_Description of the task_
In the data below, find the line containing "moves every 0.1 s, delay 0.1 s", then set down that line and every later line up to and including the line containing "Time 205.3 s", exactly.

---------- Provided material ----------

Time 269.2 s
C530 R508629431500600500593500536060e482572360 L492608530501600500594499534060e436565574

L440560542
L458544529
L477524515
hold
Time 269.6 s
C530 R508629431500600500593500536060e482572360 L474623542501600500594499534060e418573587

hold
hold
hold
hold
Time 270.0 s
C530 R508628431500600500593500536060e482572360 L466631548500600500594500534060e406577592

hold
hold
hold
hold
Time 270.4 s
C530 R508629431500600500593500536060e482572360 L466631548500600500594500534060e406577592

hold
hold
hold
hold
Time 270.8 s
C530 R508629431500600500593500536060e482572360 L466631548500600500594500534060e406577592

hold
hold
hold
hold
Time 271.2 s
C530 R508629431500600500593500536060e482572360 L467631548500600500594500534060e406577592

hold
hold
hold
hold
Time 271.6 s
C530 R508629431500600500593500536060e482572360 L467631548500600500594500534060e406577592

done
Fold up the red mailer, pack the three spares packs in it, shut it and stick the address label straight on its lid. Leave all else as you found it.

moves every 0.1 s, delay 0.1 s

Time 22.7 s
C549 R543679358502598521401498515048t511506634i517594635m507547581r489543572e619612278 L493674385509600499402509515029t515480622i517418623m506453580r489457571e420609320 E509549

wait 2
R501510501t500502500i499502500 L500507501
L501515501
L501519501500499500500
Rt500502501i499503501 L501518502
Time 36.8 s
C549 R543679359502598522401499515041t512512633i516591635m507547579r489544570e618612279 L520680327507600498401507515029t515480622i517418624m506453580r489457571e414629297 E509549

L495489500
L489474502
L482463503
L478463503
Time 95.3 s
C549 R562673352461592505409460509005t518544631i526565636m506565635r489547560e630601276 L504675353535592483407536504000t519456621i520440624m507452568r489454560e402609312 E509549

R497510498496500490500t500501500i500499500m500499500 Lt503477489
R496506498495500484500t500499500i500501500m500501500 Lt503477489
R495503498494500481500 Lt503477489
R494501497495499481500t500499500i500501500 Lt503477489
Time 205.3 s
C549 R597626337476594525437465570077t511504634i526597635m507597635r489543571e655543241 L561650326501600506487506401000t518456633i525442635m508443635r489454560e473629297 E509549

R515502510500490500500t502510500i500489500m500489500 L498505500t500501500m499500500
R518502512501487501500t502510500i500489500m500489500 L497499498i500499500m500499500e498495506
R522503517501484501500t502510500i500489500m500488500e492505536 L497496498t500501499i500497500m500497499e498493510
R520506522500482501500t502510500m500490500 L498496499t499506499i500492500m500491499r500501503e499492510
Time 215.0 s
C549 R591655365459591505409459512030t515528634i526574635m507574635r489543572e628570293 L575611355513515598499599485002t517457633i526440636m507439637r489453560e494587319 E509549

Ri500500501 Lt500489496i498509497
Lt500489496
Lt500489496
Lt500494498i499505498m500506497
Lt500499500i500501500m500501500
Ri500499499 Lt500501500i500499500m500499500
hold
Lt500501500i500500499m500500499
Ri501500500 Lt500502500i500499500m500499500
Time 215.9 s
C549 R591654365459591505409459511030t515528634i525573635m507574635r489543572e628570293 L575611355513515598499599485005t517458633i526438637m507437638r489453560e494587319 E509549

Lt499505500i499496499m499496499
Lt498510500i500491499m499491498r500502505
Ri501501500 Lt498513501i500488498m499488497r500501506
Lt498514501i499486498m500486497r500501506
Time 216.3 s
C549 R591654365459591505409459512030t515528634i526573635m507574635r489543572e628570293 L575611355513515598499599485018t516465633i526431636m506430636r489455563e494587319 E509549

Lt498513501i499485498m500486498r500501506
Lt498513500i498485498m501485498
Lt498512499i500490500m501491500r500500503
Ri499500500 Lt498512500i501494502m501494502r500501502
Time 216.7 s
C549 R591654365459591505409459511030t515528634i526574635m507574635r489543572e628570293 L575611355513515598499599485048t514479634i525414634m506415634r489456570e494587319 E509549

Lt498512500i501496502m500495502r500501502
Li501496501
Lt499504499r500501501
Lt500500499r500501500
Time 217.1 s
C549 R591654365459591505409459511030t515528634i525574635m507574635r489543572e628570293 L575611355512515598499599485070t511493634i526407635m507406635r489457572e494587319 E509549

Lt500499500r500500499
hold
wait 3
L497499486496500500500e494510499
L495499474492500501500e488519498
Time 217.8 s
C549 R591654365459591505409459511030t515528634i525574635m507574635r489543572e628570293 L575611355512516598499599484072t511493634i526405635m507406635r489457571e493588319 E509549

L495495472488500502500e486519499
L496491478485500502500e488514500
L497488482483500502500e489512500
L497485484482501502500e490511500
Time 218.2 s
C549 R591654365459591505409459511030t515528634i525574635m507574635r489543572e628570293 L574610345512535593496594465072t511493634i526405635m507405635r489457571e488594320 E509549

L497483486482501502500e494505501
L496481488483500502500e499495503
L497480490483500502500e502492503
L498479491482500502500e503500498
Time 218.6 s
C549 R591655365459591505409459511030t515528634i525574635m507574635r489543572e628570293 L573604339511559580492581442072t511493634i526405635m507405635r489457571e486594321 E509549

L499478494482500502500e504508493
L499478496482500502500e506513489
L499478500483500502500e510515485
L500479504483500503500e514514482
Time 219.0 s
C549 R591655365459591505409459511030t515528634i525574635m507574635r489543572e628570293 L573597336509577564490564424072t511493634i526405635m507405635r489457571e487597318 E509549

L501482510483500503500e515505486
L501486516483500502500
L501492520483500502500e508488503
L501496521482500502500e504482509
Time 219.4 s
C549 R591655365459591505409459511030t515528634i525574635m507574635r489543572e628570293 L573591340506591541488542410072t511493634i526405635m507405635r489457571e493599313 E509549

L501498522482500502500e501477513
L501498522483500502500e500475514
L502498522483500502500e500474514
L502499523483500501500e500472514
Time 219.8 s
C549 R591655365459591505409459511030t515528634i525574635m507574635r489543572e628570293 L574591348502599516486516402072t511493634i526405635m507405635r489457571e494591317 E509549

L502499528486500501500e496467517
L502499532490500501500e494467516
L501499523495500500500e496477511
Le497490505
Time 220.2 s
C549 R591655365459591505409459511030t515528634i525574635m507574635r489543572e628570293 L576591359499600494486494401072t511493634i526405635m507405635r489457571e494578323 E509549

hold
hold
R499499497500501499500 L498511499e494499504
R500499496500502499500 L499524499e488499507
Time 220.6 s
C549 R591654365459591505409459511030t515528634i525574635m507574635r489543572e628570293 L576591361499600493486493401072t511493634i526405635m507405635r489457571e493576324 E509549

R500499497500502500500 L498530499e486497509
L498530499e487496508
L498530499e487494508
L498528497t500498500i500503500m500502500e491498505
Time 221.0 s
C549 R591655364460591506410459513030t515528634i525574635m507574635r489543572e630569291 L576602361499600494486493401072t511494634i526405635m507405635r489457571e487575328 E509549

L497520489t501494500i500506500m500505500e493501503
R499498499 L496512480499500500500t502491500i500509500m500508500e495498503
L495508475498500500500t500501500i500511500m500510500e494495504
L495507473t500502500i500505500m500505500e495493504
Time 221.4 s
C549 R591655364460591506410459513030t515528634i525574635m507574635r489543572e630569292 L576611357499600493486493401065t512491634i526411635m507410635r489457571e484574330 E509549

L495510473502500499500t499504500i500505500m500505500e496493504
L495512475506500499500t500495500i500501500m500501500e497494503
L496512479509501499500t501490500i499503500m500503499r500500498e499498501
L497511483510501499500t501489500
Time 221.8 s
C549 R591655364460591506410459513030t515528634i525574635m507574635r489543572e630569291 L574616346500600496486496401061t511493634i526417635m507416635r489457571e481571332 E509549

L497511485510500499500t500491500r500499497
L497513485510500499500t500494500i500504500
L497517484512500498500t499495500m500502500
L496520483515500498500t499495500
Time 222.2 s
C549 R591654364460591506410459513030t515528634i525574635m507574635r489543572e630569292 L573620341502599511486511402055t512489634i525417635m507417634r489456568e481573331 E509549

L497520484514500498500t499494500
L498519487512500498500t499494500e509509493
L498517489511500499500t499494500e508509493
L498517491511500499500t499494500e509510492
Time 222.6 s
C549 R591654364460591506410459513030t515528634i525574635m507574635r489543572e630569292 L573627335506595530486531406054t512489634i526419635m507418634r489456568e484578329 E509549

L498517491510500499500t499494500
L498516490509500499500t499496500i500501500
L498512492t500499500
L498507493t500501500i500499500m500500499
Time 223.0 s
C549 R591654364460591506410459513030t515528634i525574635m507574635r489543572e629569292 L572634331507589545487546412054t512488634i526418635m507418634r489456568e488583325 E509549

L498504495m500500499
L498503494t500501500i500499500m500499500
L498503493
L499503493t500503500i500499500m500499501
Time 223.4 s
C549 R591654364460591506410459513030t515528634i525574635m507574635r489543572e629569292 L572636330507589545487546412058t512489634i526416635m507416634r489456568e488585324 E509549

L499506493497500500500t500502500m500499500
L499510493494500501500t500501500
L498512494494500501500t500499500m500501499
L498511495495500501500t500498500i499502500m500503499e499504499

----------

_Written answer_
moves every 0.1 s, delay 0.1 s

Time 22.7 s
C549 R543679358502598521401498515048t511506634i517594635m507547581r489543572e619612278 L493674385509600499402509515029t515480622i517418623m506453580r489457571e420609320 E509549

wait 2
R501510501t500502500i499502500 L500507501
L501515501
L501519501500499500500
Rt500502501i499503501 L501518502
Time 36.8 s
C549 R543679359502598522401499515041t512512633i516591635m507547579r489544570e618612279 L520680327507600498401507515029t515480622i517418624m506453580r489457571e414629297 E509549

L495489500
L489474502
L482463503
L478463503
Time 95.3 s
C549 R562673352461592505409460509005t518544631i526565636m506565635r489547560e630601276 L504675353535592483407536504000t519456621i520440624m507452568r489454560e402609312 E509549

R497510498496500490500t500501500i500499500m500499500 Lt503477489
R496506498495500484500t500499500i500501500m500501500 Lt503477489
R495503498494500481500 Lt503477489
R494501497495499481500t500499500i500501500 Lt503477489
Time 205.3 s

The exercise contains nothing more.